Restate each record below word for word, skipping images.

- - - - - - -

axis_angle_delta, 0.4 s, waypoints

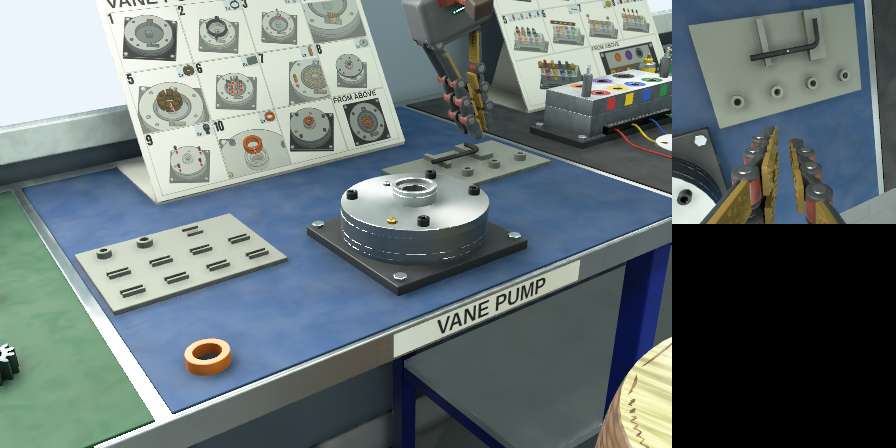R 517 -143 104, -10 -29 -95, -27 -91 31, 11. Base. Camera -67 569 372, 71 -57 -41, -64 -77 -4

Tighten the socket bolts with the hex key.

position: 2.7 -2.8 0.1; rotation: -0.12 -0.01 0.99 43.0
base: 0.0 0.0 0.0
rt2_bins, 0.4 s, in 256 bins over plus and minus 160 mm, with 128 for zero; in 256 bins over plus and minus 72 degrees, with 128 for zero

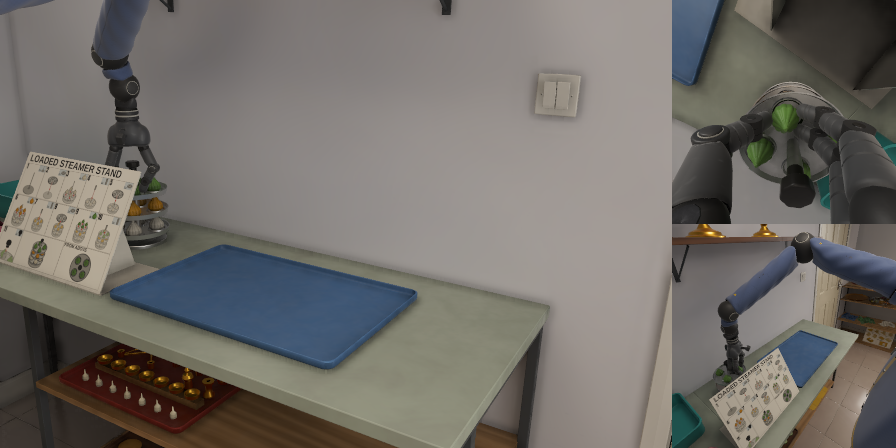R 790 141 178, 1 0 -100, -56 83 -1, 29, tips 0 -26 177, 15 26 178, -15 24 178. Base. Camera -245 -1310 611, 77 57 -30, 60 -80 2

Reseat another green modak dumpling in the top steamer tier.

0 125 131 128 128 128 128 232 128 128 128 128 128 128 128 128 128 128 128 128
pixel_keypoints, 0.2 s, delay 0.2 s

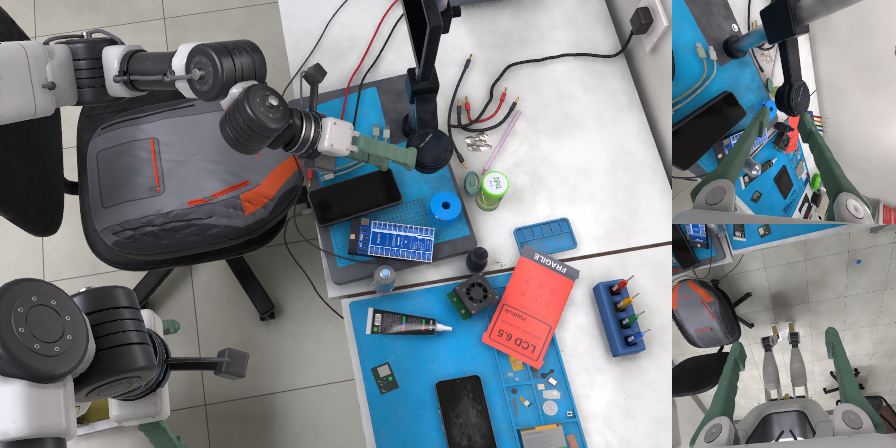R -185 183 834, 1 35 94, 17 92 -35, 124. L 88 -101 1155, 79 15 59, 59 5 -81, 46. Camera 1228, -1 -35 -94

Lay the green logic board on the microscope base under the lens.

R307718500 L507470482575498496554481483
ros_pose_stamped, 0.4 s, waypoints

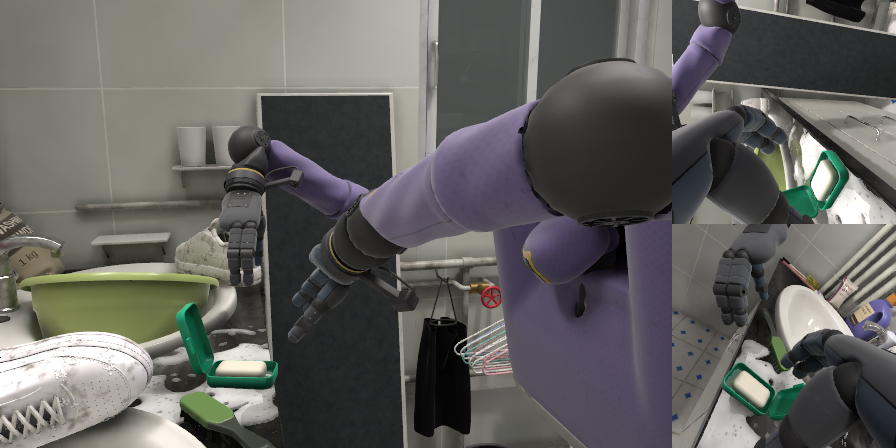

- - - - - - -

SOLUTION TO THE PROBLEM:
axis_angle_delta, 0.4 s, waypoints

R 517 -143 104, -10 -29 -95, -27 -91 31, 11. Base. Camera -67 569 372, 71 -57 -41, -64 -77 -4

Tighten the socket bolts with the hex key.

position: 2.7 -2.8 0.1; rotation: -0.12 -0.01 0.99 43.0
base: 0.0 0.0 0.0
rt2_bins, 0.4 s, in 256 bins over plus and minus 160 mm, with 128 for zero; in 256 bins over plus and minus 72 degrees, with 128 for zero

R 790 141 178, 1 0 -100, -56 83 -1, 29, tips 0 -26 177, 15 26 178, -15 24 178. Base. Camera -245 -1310 611, 77 57 -30, 60 -80 2

Reseat another green modak dumpling in the top steamer tier.

0 125 131 128 128 128 128 232 128 128 128 128 128 128 128 128 128 128 128 128
pixel_keypoints, 0.2 s, delay 0.2 s

R -185 183 834, 1 35 94, 17 92 -35, 124. L 88 -101 1155, 79 15 59, 59 5 -81, 46. Camera 1228, -1 -35 -94

Lay the green logic board on the microscope base under the lens.

R307718500 L507470482575498496554481483
ros_pose_stamped, 0.4 s, waypoints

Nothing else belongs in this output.